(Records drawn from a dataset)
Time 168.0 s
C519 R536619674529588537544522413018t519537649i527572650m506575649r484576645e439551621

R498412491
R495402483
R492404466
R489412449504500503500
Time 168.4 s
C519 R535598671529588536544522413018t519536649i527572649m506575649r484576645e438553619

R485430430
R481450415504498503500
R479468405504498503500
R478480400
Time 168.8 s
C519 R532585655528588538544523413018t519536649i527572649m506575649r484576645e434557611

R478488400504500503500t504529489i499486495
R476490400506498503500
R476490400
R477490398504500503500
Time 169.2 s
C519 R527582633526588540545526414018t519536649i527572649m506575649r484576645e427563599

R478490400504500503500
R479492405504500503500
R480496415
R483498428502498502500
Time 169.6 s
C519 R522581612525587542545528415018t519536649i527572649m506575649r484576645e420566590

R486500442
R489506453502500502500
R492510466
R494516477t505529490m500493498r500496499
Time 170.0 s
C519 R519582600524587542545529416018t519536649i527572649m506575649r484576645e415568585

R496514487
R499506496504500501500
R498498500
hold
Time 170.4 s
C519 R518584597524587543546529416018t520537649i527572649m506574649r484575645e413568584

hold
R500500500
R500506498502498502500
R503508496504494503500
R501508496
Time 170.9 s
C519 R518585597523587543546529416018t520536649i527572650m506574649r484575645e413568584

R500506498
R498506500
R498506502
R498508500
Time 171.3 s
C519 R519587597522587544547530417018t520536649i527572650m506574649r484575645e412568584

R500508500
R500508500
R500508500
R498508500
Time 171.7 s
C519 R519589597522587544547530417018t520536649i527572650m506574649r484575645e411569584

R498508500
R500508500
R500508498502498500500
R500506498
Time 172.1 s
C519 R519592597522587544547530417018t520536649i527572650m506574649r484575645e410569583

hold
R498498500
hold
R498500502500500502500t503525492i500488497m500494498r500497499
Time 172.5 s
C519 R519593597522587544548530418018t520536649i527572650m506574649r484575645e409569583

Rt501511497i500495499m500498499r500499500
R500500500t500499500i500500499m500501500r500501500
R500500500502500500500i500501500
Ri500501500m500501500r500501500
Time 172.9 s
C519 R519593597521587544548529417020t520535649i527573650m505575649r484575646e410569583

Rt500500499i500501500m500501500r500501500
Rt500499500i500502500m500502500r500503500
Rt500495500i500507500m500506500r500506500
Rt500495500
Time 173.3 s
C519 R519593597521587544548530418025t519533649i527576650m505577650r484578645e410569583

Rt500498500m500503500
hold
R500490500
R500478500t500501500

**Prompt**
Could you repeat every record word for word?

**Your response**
Time 168.0 s
C519 R536619674529588537544522413018t519537649i527572650m506575649r484576645e439551621

R498412491
R495402483
R492404466
R489412449504500503500
Time 168.4 s
C519 R535598671529588536544522413018t519536649i527572649m506575649r484576645e438553619

R485430430
R481450415504498503500
R479468405504498503500
R478480400
Time 168.8 s
C519 R532585655528588538544523413018t519536649i527572649m506575649r484576645e434557611

R478488400504500503500t504529489i499486495
R476490400506498503500
R476490400
R477490398504500503500
Time 169.2 s
C519 R527582633526588540545526414018t519536649i527572649m506575649r484576645e427563599

R478490400504500503500
R479492405504500503500
R480496415
R483498428502498502500
Time 169.6 s
C519 R522581612525587542545528415018t519536649i527572649m506575649r484576645e420566590

R486500442
R489506453502500502500
R492510466
R494516477t505529490m500493498r500496499
Time 170.0 s
C519 R519582600524587542545529416018t519536649i527572649m506575649r484576645e415568585

R496514487
R499506496504500501500
R498498500
hold
Time 170.4 s
C519 R518584597524587543546529416018t520537649i527572649m506574649r484575645e413568584

hold
R500500500
R500506498502498502500
R503508496504494503500
R501508496
Time 170.9 s
C519 R518585597523587543546529416018t520536649i527572650m506574649r484575645e413568584

R500506498
R498506500
R498506502
R498508500
Time 171.3 s
C519 R519587597522587544547530417018t520536649i527572650m506574649r484575645e412568584

R500508500
R500508500
R500508500
R498508500
Time 171.7 s
C519 R519589597522587544547530417018t520536649i527572650m506574649r484575645e411569584

R498508500
R500508500
R500508498502498500500
R500506498
Time 172.1 s
C519 R519592597522587544547530417018t520536649i527572650m506574649r484575645e410569583

hold
R498498500
hold
R498500502500500502500t503525492i500488497m500494498r500497499
Time 172.5 s
C519 R519593597522587544548530418018t520536649i527572650m506574649r484575645e409569583

Rt501511497i500495499m500498499r500499500
R500500500t500499500i500500499m500501500r500501500
R500500500502500500500i500501500
Ri500501500m500501500r500501500
Time 172.9 s
C519 R519593597521587544548529417020t520535649i527573650m505575649r484575646e410569583

Rt500500499i500501500m500501500r500501500
Rt500499500i500502500m500502500r500503500
Rt500495500i500507500m500506500r500506500
Rt500495500
Time 173.3 s
C519 R519593597521587544548530418025t519533649i527576650m505577650r484578645e410569583

Rt500498500m500503500
hold
R500490500
R500478500t500501500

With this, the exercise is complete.